Cellular energetics and mitochondrial uncoupling in canine aging

Abstract

The first domesticated companion animal, the dog, is currently represented by over 190 unique breeds. Across these numerous breeds, dogs have exceptional variation in lifespan (inversely correlated with body size), presenting an opportunity to discover longevity-determining traits. We performed a genome-wide association study on 4169 canines representing 110 breeds and identified novel candidate regulators of longevity. Interestingly, known functions within the identified genes included control of coat phenotypes such as hair length, as well as mitochondrial properties, suggesting that thermoregulation and mitochondrial bioenergetics play a role in lifespan variation. Using primary dermal fibroblasts, we investigated mitochondrial properties of short-lived (large) and long-lived (small) dog breeds. We found that cells from long-lived breeds have more uncoupled mitochondria, less electron escape, greater respiration, and capacity for respiration.
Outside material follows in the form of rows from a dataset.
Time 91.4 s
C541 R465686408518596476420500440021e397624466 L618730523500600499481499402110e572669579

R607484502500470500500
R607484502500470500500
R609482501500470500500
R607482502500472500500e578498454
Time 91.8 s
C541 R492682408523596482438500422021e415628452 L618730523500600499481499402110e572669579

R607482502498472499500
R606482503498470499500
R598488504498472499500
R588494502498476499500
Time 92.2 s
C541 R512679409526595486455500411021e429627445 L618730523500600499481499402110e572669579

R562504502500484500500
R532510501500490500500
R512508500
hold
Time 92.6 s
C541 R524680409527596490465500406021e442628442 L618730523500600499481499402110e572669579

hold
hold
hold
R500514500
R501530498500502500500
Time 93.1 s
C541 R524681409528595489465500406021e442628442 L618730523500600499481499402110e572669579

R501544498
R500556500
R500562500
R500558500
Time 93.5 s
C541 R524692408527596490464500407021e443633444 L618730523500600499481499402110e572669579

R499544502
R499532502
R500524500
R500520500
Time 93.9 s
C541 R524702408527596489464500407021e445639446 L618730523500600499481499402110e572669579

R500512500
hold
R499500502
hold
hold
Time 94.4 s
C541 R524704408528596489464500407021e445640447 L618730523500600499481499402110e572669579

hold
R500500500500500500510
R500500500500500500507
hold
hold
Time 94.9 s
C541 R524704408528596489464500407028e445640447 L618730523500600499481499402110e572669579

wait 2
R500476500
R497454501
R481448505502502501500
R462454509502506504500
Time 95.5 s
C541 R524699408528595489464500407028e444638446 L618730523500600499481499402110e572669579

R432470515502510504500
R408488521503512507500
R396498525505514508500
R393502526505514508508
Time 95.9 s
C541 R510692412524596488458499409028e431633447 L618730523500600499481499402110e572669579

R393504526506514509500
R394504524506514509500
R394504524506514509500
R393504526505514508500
Moreover, our data suggest that long-lived breeds have higher rates of catabolism and β-oxidation, likely to meet elevated respiration and electron demand of their uncoupled mitochondria. Conversely, cells of short-lived (large) breeds may accumulate amino acids and fatty acid derivatives, which are likely used for biosynthesis and growth. We hypothesize that the uncoupled metabolic profile of long-lived breeds likely stems from their smaller size, reduced volume-to-surface area ratio, and therefore a greater need for thermogenesis. The uncoupled energetics of long-lived breeds lowers reactive oxygen species levels, promotes cellular stress tolerance, and may even prevent stiffening of the actin cytoskeleton. We propose that these cellular characteristics delay tissue dysfunction, disease, and death in long-lived dog breeds, contributing to canine aging diversity.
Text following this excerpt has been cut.